In 1997, he left the bank and founded Tully's Coffee Japan, opening the first Japanese branch of the Seattle-based chain in Ginza, Tokyo.

Under Matsuda's leadership, the company grew rapidly to become Japan's second-largest specialty coffee chain, with more than 300 outlets nationwide by the early 2000s.
Tully's Coffee Japan was listed on the Tokyo Stock Exchange in 2001.
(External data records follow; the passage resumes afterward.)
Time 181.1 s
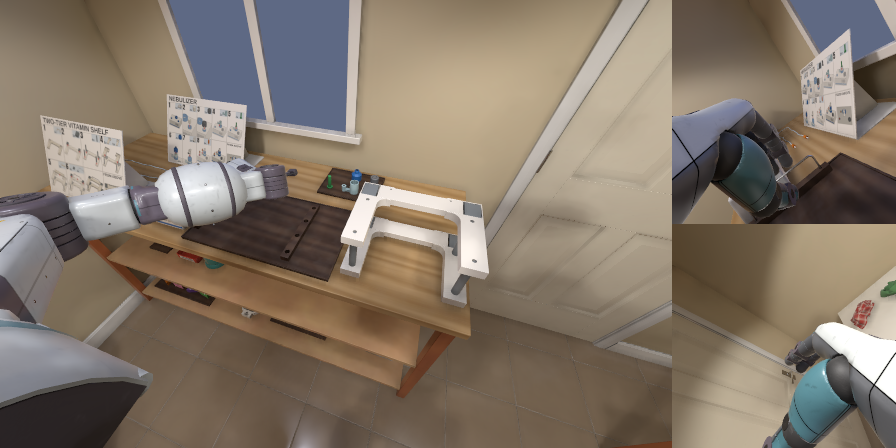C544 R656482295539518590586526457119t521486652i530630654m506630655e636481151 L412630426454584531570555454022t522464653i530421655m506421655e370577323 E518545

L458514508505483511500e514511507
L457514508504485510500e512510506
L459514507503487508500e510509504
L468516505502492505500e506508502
After stepping down from Tully's, Matsuda became involved in several other ventures in the food and beverage sector, including Eggs ’n Things Japan, where he oversaw the restaurant brand’s expansion into Japan and other Asian markets.
He later diversified into renewable energy, hospitality, and technology investments through his private firm KooJoo Co., Ltd. and advisory roles at Japanese corporations.

== Political career ==
In July 2010, Matsuda was elected to Japan’s House of Councillors as a representative of the Tokyo at-large district.
He was a member of Your Party (みんなの党) until its dissolution in December 2014.
Following the party’s disbandment, Matsuda announced the formation of a new political group, saying he aimed to "energize Japan through reform and innovation."

In January 2015, Matsuda officially founded the centrist political party The Assembly to Energize Japan (日本を元気にする会), and became its leader.
He served until his term in the House of Councillors ended on 25 July 2016.

During his time in the Diet, Matsuda focused on entrepreneurship, deregulation, and innovation policy, advocating for reforms to make it easier for small and medium-sized enterprises to expand internationally.

== Later career ==
After leaving politics, Matsuda returned to private enterprise. He has served as an outside director of Vector Inc., one of Japan's largest PR and communications groups, and continued to develop ventures in the renewable energy sector, particularly in biomass and solar energy in the Tōhoku region following the 2011 Tōhoku earthquake and tsunami.
He has also been an active commentator and lecturer on entrepreneurship, business ethics, and innovation policy in Japan.

== Personal life and views ==
Matsuda's international upbringing — particularly his years in Africa and the United States — has influenced his philosophy of cross-cultural entrepreneurship. He has stated that his goal as both a businessperson and policymaker is to "connect people and ideas across borders" and to encourage "positive risk-taking" in Japan's corporate culture.